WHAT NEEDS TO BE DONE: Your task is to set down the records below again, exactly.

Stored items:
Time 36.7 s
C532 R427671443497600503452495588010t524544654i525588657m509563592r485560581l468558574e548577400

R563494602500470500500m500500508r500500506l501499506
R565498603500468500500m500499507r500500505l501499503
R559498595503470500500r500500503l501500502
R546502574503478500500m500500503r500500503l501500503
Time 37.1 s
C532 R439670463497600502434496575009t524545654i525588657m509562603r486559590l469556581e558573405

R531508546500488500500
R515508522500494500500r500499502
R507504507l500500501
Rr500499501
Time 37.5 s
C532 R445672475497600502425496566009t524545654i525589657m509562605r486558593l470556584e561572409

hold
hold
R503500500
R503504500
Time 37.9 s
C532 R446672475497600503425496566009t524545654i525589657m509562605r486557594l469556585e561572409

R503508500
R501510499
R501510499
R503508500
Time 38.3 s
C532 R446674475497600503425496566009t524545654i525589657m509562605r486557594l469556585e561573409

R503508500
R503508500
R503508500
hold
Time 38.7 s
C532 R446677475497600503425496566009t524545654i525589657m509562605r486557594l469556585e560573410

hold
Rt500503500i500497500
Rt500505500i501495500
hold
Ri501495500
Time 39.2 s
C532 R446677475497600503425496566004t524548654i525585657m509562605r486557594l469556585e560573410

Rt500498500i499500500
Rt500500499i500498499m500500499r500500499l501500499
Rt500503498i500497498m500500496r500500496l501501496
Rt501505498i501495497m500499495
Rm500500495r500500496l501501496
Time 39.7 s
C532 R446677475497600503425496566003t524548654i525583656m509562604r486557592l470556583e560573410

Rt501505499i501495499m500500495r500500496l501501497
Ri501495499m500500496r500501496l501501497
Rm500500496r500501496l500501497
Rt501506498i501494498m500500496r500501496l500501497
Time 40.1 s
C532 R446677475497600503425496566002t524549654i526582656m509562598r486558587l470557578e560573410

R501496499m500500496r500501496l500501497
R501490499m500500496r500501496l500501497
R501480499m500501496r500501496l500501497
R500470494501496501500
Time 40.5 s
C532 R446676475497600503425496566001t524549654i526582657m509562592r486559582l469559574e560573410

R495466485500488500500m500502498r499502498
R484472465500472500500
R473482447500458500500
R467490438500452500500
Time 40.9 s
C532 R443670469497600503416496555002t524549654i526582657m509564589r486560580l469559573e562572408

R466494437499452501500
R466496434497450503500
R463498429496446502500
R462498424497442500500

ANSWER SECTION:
Time 36.7 s
C532 R427671443497600503452495588010t524544654i525588657m509563592r485560581l468558574e548577400

R563494602500470500500m500500508r500500506l501499506
R565498603500468500500m500499507r500500505l501499503
R559498595503470500500r500500503l501500502
R546502574503478500500m500500503r500500503l501500503
Time 37.1 s
C532 R439670463497600502434496575009t524545654i525588657m509562603r486559590l469556581e558573405

R531508546500488500500
R515508522500494500500r500499502
R507504507l500500501
Rr500499501
Time 37.5 s
C532 R445672475497600502425496566009t524545654i525589657m509562605r486558593l470556584e561572409

hold
hold
R503500500
R503504500
Time 37.9 s
C532 R446672475497600503425496566009t524545654i525589657m509562605r486557594l469556585e561572409

R503508500
R501510499
R501510499
R503508500
Time 38.3 s
C532 R446674475497600503425496566009t524545654i525589657m509562605r486557594l469556585e561573409

R503508500
R503508500
R503508500
hold
Time 38.7 s
C532 R446677475497600503425496566009t524545654i525589657m509562605r486557594l469556585e560573410

hold
Rt500503500i500497500
Rt500505500i501495500
hold
Ri501495500
Time 39.2 s
C532 R446677475497600503425496566004t524548654i525585657m509562605r486557594l469556585e560573410

Rt500498500i499500500
Rt500500499i500498499m500500499r500500499l501500499
Rt500503498i500497498m500500496r500500496l501501496
Rt501505498i501495497m500499495
Rm500500495r500500496l501501496
Time 39.7 s
C532 R446677475497600503425496566003t524548654i525583656m509562604r486557592l470556583e560573410

Rt501505499i501495499m500500495r500500496l501501497
Ri501495499m500500496r500501496l501501497
Rm500500496r500501496l500501497
Rt501506498i501494498m500500496r500501496l500501497
Time 40.1 s
C532 R446677475497600503425496566002t524549654i526582656m509562598r486558587l470557578e560573410

R501496499m500500496r500501496l500501497
R501490499m500500496r500501496l500501497
R501480499m500501496r500501496l500501497
R500470494501496501500
Time 40.5 s
C532 R446676475497600503425496566001t524549654i526582657m509562592r486559582l469559574e560573410

R495466485500488500500m500502498r499502498
R484472465500472500500
R473482447500458500500
R467490438500452500500
Time 40.9 s
C532 R443670469497600503416496555002t524549654i526582657m509564589r486560580l469559573e562572408

R466494437499452501500
R466496434497450503500
R463498429496446502500
R462498424497442500500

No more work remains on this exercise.